The US Department of Health and Human Services rejected this criticism, pointing out that the shutdown exempted trials in which it was in the best interests of patients to continue. “We don't want to endanger people's lives. Our goal is to protect people's lives,” says Bill Hall, a spokesman.

The shutdown pleased advocates of tougher protection for human subjects. “There is a culture now in academic research that needs to be really shaken,” says Vera Hassner Sharav, president of the New York-based Alliance for Human Research Protection. “A death occurred because of non-compliance,” she contends, “and that's not a good enough reason to apply sanctions?”

In recent years, the government has enforced the rules that protect research subjects more strictly, shutting down research at several institutions including the University of California at Los Angeles and Duke University in North Carolina. But JHU, with over $300 million in federal funding and more than 137,000 patients enrolled in clinical trials, is its biggest target yet. The suspension also tested the mettle of the government's new Office for Human Research Protections (OHRP), which ordered it. The OHRP was created last year to take over the watchdog role previously performed by a small office inside the National Institutes of Health, the biomedical research agency that funds most of the research. It reports directly to Tommy Thompson, the health secretary.

Minutes missing

On 22 July, the OHRP announced that it would allow about 500 protocols at JHU to resume immediately. These protocols either involve minimal risk or were adequately documented as having been substantially reviewed in recent minutes of JHU's Institutional Review Boards (IRBs). One of the OHRP's complaints with JHU is that minutes do not exist for 18 of the past 21 IRB meetings, dating back to October 2000.

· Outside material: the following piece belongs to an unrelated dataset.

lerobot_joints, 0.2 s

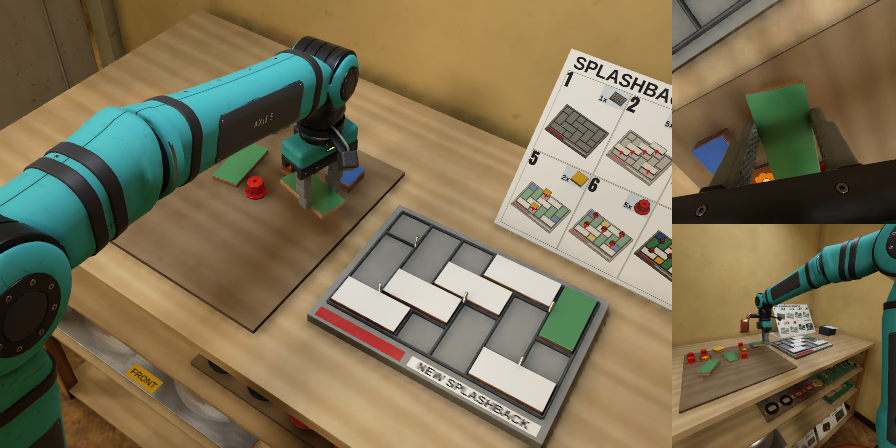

The remaining 2,200 protocols must be re-reviewed by one of JHU's three IRBs, which administrators estimate will take 400 hours of committee time, lasting weeks or months.

Although the university is “pleased” with the formal end to the shutdown, the OHRP has “imposed a whole new set of paperwork requirements that can only impede the resumption of valuable scientific research”, says Gary Stephenson, a JHU spokesman.

Even before the suspension was lifted, the university was continuing with hundreds of trials in which it judged that the best interests of patients would be hurt by stopping.

But clinical investigators at JHU were frustrated and angry at what they saw as an overblown reaction to an isolated incident. “It seems unnecessarily harsh and broad to shut down the whole system,” says Bruce Bochner, an allergist who has had to halt studies of white blood cells that involve drawing peripheral blood from patients with hay fever and asthma.

Reza Shadmehr, an associate professor of biomedical engineering and neuroscience, analyses motor-control deficits in volunteers with brain diseases, who move robotic arms in his lab. He lost four days of data when his experiments were shut down. But he says that he is more concerned about the long-term impact of the suspension on volunteer trust. “This may impede the ability of at least this scientist to get the trust that he used to have,” he says. “I think it's going to take us a few years to rebuild that.”